The First Group.
Of the first group, where the floating power is due to the unoccupied space in the cavity of the seed or fruit, the Convolvulaceæ offer the most typical examples. Here as a rule the crumpled embryo fills the seed-cavity more or less incompletely; and it is on the relative size of the unoccupied space that the sinking or floating of the seed depends. In those plants where the seed sinks the seed-cavity may be almost filled, as in Ipomœa tuberculata, or densely packed, as in Ipomœa pentaphylla, and in species of Cuscuta. When the seed floats, as with Ipomœa pes capræ, I. glaberrima, &c., the unoccupied space is relatively large; and when, as with I. bona nox and I. turpethum, the behaviour of the seeds is irregular, some floating, and others sinking, a corresponding variation exists in the extent to which the seed-cavity is filled. This applies also to the irregular behaviour of the seeds of Ipomœa peltata and of Argyreia tiliæfolia. A singular instance is afforded by the seeds of Ipomœa insularis, collected by me in Fiji and Hawaii. Those from Fiji were incompletely filled, and consequently buoyant. Those from Hawaii were more densely packed and sank.... The three British species of Convolvulus illustrate the same principle, namely, C. arvensis, with non-buoyant seeds; C. soldanella, with buoyant seeds; and C. sepium, with seeds irregular in behaviour.
In the case of plants of the Convolvulaceæ, possessing buoyant seeds, there is always evidence of marked shrinking of the seed-contents before the final setting and hardening of the seed-coats. The embryo often appears shrivelled and dried up, and is almost brittle, so that large spaces are produced in the seed-cavity. If we partly divide such a seed and place it in water, the embryo absorbs water rapidly, and within an hour is soft, healthy-looking, and much swollen, the interspaces being filled with a jelly-like mucilage. It is therefore evident that absolute impermeability of the seed-coats is essential for the successful transport by sea-currents of the floating seed; and we can only suppose that the shrinking of the seed-contents takes place before the final setting of the tests. That with the buoyant seeds the coats are quite waterproof was illustrated in many of my experiments where, after a period of flotation covering several months, and sometimes a year or more, the seed-contents were still quite dry and shrunken. The limit of buoyancy, as I have shown in [Chapter IX.], depends on an attempt at germination on the part of the floating seed, which then absorbs water, softens, swells, and sinks.

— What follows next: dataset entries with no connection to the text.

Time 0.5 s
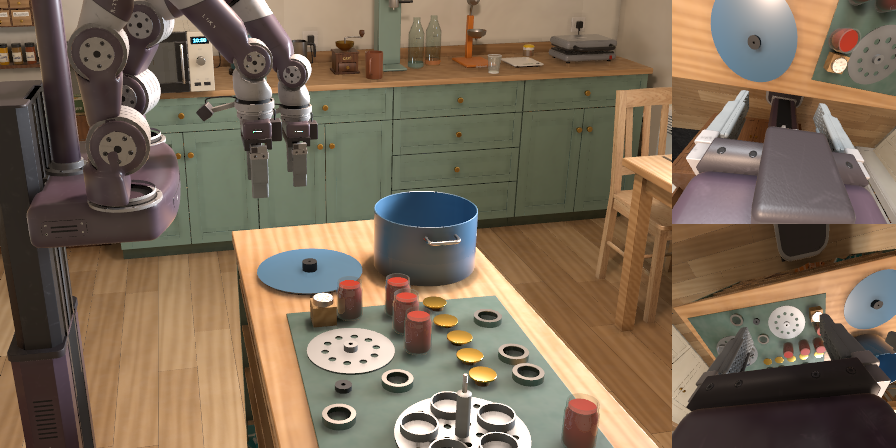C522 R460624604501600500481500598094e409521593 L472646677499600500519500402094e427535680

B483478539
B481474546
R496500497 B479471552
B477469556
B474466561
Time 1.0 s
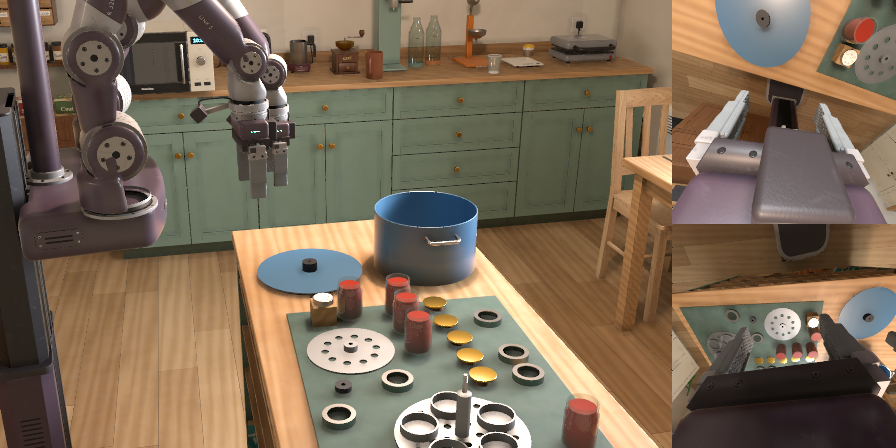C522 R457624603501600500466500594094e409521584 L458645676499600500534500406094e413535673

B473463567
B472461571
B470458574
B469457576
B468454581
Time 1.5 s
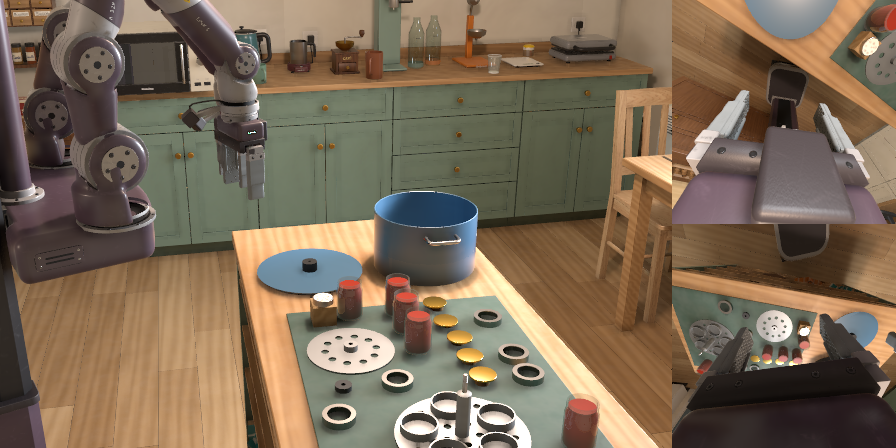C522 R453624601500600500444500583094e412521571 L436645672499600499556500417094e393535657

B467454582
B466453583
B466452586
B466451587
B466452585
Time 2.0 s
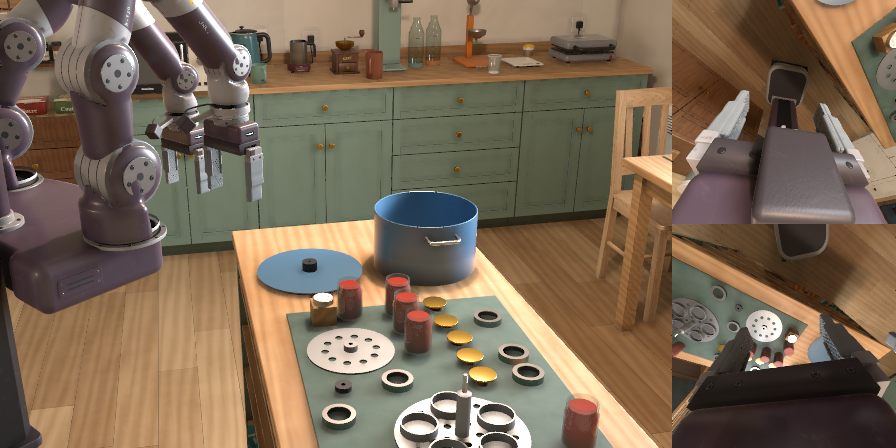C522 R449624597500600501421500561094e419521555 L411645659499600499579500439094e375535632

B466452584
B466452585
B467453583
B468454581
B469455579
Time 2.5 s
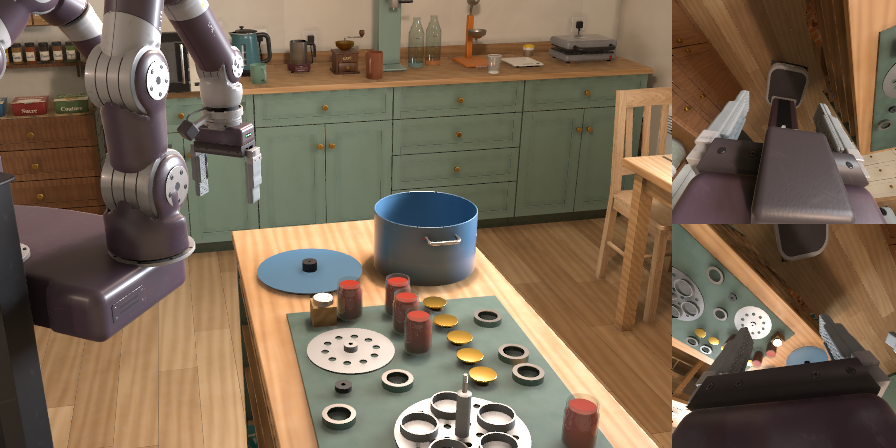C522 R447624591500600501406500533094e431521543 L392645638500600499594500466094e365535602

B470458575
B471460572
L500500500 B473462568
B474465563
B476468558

It is, therefore, not a matter of surprise that non-buoyant seeds of the Convolvulaceæ do not gain floating power after prolonged drying of many months. It is also to be expected that, as we find in Fiji, when a characteristic shore-species with buoyant seeds like Ipomœa pes capræ extends far inland, the seeds retain their floating powers. Seed-buoyancy of this description is, on the face of it, purely mechanical.